Snyk finds 200+ malicious npm packages, including Cobalt Strike dependency confusion attacks
May 24, 2022
0 mins readSnyk recently discovered over 200 malicious packages in the npm registry. While we acknowledge that vulnerability fatigue is an issue for developers, this article is not about the typical case of typosquatting or random malicious package. This article shares the findings of targeted attacks aimed at businesses and corporations that Snyk was able to detect and share the insights.
In this post, instead of explaining what dependency confusion is and why it has dramatical impact on the JavaScript ecosystem (and the npm registry in particular), we’re going to focus on what kind of approach Snyk uses and what malicious packages we were able to discover recently. If you need a primer on dependency confusion and the risks they present, we recommend reading up on Alex Birsan’s Dependency Confusion: How I Hacked Into Apple, Microsoft and Dozens of Other Companies, and Snyk’s own disclosure of a targeted attack dependency attack simulation caught red-handed.

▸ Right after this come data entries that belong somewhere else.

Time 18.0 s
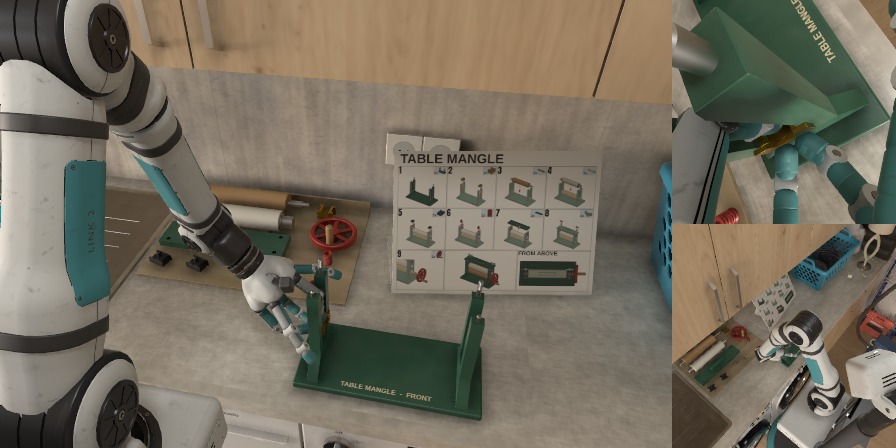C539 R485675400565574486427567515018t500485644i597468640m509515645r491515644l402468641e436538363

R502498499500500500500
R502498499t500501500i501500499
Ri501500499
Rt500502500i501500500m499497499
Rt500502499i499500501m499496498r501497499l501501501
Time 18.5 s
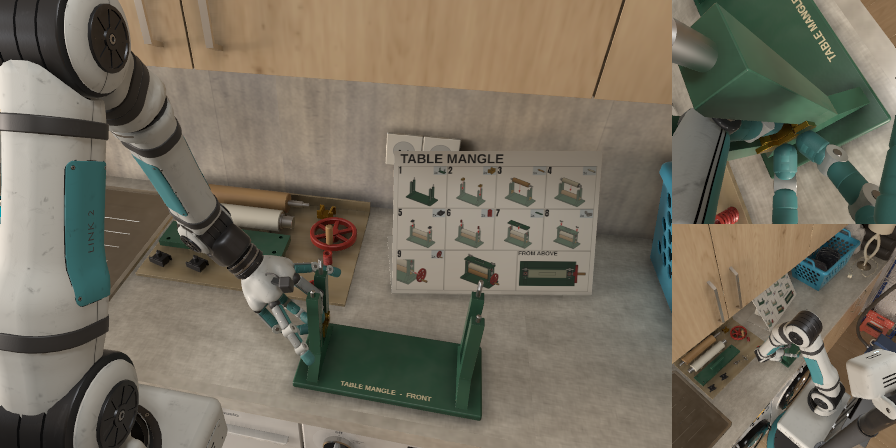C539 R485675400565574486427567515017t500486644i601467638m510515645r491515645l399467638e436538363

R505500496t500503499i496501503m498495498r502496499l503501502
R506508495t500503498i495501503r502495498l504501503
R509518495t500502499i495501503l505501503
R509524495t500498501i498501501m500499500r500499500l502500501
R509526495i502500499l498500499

Additionally, we want to talk about how bug bounty researchers and red teamers contribute to a polluted npm ecosystem, creating false security reports, and making the situation even more problematic than it had been before the rise of dependency confusion attack vectors.
Recently, many companies have focused on supply chain security, and a big part of it is malicious packages detection. And we have no doubt that npm got most of the attention. Internally, we had a lot of discussions about npm: can we do better than other vendors who regularly publish about low-impact malicious packages? We decided to give it a try and implement a simple approach just to see how many malicious packages we could detect this way. Then we had a long way of tuning the simple approach and eventually, after the 100th malicious package was added to Snyk’s Vulnerability Database, we knew we had to write about it. But first, let’s explore how one would find malicious packages on a registry like npm.

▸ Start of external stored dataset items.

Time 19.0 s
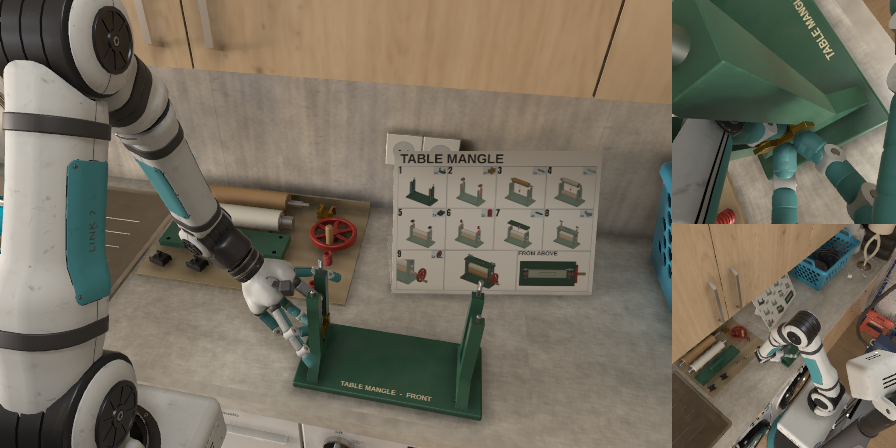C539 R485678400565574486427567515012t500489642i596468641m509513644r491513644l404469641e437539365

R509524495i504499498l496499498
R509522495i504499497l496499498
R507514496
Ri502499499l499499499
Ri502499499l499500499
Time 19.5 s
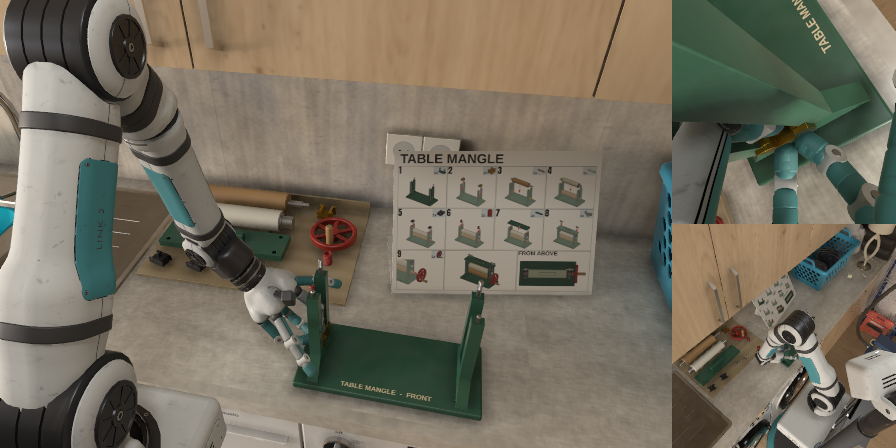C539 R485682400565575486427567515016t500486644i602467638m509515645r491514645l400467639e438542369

Finding malicious packages on the npm registry
First of all, we needed to define the scope and goals for this security research:
We only focused on install-time malicious logic. So, only what is happening during
npm install
. Run-time malicious scripts are out of scope and going to be covered in a future case study.Keep the amount of false-positive signals should be manageable. We defined it as one security analyst should be able to sort all leads out in one working hour or less.
The collector should be modular. It had evolved multiple times already and continues to do so. Some of the detection techniques were added and some deleted due to #2.
As an initial approach, we decided to go with purely static analyses. We are going to cover the dynamic part in another publication.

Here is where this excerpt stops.